Quienes hayan leído La vida exagerada de Martín Romana o El hombre que hablaba de Octavia de Cádiz, recordarán tal vez que algunos personajes, entre los mencionados por Martín Romaña, desaparecen sin que el lector vuelva a tener noticia alguna de ellos. Y aunque su autor reunió ambos libros bajo un solo título. Cuadernos de navegación en un sillón Voltaire (cuaderno azul y cuaderno rojo), con excepción de Octavia de Cádiz, por supuesto, de Julio Ramón Ribeyro, y del propio Martín Romaña, muy pocos son los personajes de la primera novela de los que nos da noticia en la segunda. Paso por alto mi caso, pues creo que a Martín le basta con la sola mención del nombre Alfredo Bryce Echenique, para perder toda objetividad y empezar a escribir con el hígado antes que con la cabeza.
Dicen que la curiosidad hace al ladrón. Y, en efecto, fue la breve mención de Mauricio Martínez en El hombre que hablaba de Octavia de Cádiz, la que despertó en mí la malsana curiosidad que me llevó nada menos que a importunar a Octavia de Cádiz en su palaciega mansión de Milán. Mauricio Martínez, aquel actor de teatro cuyos espaguetis a la carbonara dan lugar a un divertido episodio de La vida exagerada…, en el que también está presente José Antonio Salas Caballero, alias El último dandy, reaparece en el recuerdo de Martín Romaña durante la primera visita que le hace a Octavia en Milán. El esposo de Octavia había preparado unos excelentes carbonara y Martín, en su afán de congraciarse con él, le asegura que son muy superiores a los de su amigo Mauricio Martínez. Luego, arrepentido y aprovechando la momentánea ausencia del joven príncipe Torlatto Fabbrini (primer esposo de Octavia), le escribe una postal a Mauricio, en la que se disculpa por haberlo traicionado en aquel importante asunto de los espaguetis carbonara.

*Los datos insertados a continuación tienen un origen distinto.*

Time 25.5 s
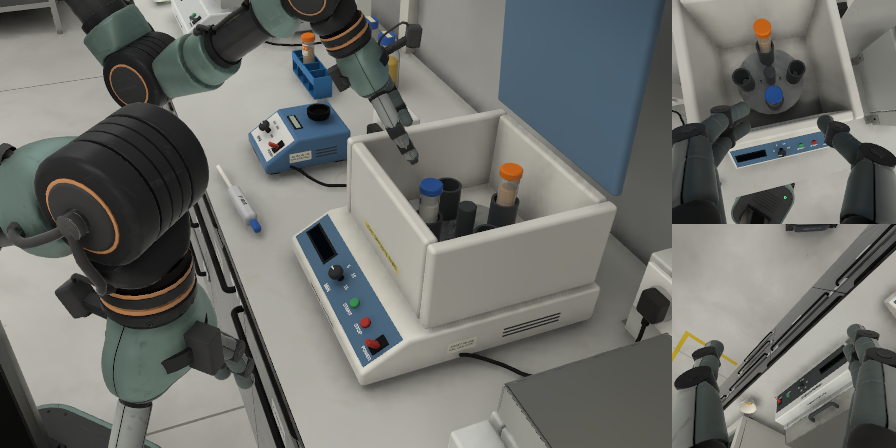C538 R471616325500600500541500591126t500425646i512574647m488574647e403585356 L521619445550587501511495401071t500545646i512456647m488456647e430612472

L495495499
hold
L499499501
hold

Leyendo esas líneas deduje que Martín debió mantener correspondencia con alguno de los personajes que evoca en sus libros y recordé inmediatamente una carta de despedida de Carlos Salaverry, alias El filosófico filósofo, antes de abandonar el París de mayo del 68. La carta se encuentra en el capítulo titulado «And that’s me with the beautiful legs», en el que Martín vive una aventura amorosa bastante absurda con Sandra Anita Owens, una norteamericana de la que sí nos lo cuenta todo, hasta un último y ridículo reencuentro en California. Inés de Romaña (esposa de Martín), ha desaparecido en la iluminada noche de las barricadas y las antorchas, y al filosófico filósofo Carlos Salaverry lo han abandonado su esposa, Teresa, y su hija, Marisa. Martín aloja a su amigo durante algunos días, hasta que éste decide abandonar París e instalarse en Alemania. Cito aquí un fragmento de la carta que Carlos Salaverry le escribió a Martín, anunciándole su partida:
… Ten la seguridad, Martín, de que cuando no esté con Heidegger, con su hermano, o en los brazos de una mamapancha bávara apachurrando a la miseria de la filosofía (yo), mientras ésta gira pensando en su infame adolescencia, o leyendo y leyendo y leyendo (…), estaré escribiéndote las cartas que serán, gracias a tus respuestas, aquella hermosísima correspondencia entre dos amigos que nada podrá separar…
Creo que basta con las citadas líneas. A mí, en todo caso, me bastó para que mi curiosidad por conocer algo más sobre el destino final de Carlos Salaverry (¿llegó a Alemania? ¿Se quedó allá para siempre? ¿Volvió a saber de su esposa e hija?), me llevara hasta la misma puerta del Palacio Faviani, en Milán, por ser ésta la ciudad donde Martín Romaña terminó de escribir y corregir sus dos novelas y, sobre todo, porque cruzando la calle se encuentra el departamento que Octavia le alquiló para que pasara los que serían sus últimos meses de vida. Allí tenía que haber dejado Martín todas sus pertenencias, que eran muy pocas a juzgar por lo que nos dice en El hombre que hablaba de Octavia de Cádiz, acerca de su último y definitivo retorno a Milán: «A Milán llegué ligero de equipaje…». Si, como es de todos sabido, los manuscritos vieron la luz debido a la benevolencia de Octavia de Cádiz (las ediciones en varias lenguas de ambos libros fueron costeadas por Octavia como homenaje póstumo a quien ella consideró «el único artista artístico»), lo más probable es que también la correspondencia de Martín Romaña hubiese quedado en manos de la condesa Faviani.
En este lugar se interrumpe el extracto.